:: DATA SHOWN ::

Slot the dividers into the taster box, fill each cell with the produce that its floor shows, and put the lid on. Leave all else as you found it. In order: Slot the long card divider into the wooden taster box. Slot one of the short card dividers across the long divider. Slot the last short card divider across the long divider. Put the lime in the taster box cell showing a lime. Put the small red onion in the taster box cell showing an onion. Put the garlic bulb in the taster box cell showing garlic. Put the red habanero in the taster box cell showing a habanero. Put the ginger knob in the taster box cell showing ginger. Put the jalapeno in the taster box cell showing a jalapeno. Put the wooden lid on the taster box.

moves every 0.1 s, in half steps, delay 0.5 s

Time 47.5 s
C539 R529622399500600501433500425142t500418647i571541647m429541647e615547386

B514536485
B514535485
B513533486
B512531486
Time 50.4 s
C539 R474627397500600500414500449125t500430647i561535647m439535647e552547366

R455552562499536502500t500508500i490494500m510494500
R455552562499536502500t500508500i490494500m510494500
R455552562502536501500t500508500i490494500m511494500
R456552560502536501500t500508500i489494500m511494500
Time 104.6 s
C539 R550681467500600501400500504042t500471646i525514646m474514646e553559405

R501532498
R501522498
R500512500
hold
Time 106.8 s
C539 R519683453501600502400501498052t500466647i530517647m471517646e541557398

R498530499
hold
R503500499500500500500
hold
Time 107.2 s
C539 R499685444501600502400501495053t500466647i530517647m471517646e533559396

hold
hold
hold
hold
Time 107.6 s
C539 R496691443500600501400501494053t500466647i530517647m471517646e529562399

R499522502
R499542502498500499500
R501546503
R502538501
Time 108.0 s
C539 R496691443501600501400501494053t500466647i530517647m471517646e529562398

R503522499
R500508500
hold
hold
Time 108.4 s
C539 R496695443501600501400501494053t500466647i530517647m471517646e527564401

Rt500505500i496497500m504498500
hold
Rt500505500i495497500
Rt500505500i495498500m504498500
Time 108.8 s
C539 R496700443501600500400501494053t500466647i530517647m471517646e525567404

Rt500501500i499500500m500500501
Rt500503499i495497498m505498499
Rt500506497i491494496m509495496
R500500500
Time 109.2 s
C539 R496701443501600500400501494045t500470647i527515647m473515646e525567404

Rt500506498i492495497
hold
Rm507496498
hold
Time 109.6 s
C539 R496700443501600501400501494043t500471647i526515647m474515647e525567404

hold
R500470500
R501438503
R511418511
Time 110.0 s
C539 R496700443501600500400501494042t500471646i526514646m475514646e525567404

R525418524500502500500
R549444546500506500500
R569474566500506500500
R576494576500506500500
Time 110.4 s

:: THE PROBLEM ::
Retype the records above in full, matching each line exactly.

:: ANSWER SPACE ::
Slot the dividers into the taster box, fill each cell with the produce that its floor shows, and put the lid on. Leave all else as you found it. In order: Slot the long card divider into the wooden taster box. Slot one of the short card dividers across the long divider. Slot the last short card divider across the long divider. Put the lime in the taster box cell showing a lime. Put the small red onion in the taster box cell showing an onion. Put the garlic bulb in the taster box cell showing garlic. Put the red habanero in the taster box cell showing a habanero. Put the ginger knob in the taster box cell showing ginger. Put the jalapeno in the taster box cell showing a jalapeno. Put the wooden lid on the taster box.

moves every 0.1 s, in half steps, delay 0.5 s

Time 47.5 s
C539 R529622399500600501433500425142t500418647i571541647m429541647e615547386

B514536485
B514535485
B513533486
B512531486
Time 50.4 s
C539 R474627397500600500414500449125t500430647i561535647m439535647e552547366

R455552562499536502500t500508500i490494500m510494500
R455552562499536502500t500508500i490494500m510494500
R455552562502536501500t500508500i490494500m511494500
R456552560502536501500t500508500i489494500m511494500
Time 104.6 s
C539 R550681467500600501400500504042t500471646i525514646m474514646e553559405

R501532498
R501522498
R500512500
hold
Time 106.8 s
C539 R519683453501600502400501498052t500466647i530517647m471517646e541557398

R498530499
hold
R503500499500500500500
hold
Time 107.2 s
C539 R499685444501600502400501495053t500466647i530517647m471517646e533559396

hold
hold
hold
hold
Time 107.6 s
C539 R496691443500600501400501494053t500466647i530517647m471517646e529562399

R499522502
R499542502498500499500
R501546503
R502538501
Time 108.0 s
C539 R496691443501600501400501494053t500466647i530517647m471517646e529562398

R503522499
R500508500
hold
hold
Time 108.4 s
C539 R496695443501600501400501494053t500466647i530517647m471517646e527564401

Rt500505500i496497500m504498500
hold
Rt500505500i495497500
Rt500505500i495498500m504498500
Time 108.8 s
C539 R496700443501600500400501494053t500466647i530517647m471517646e525567404

Rt500501500i499500500m500500501
Rt500503499i495497498m505498499
Rt500506497i491494496m509495496
R500500500
Time 109.2 s
C539 R496701443501600500400501494045t500470647i527515647m473515646e525567404

Rt500506498i492495497
hold
Rm507496498
hold
Time 109.6 s
C539 R496700443501600501400501494043t500471647i526515647m474515647e525567404

hold
R500470500
R501438503
R511418511
Time 110.0 s
C539 R496700443501600500400501494042t500471646i526514646m475514646e525567404

R525418524500502500500
R549444546500506500500
R569474566500506500500
R576494576500506500500
Time 110.4 s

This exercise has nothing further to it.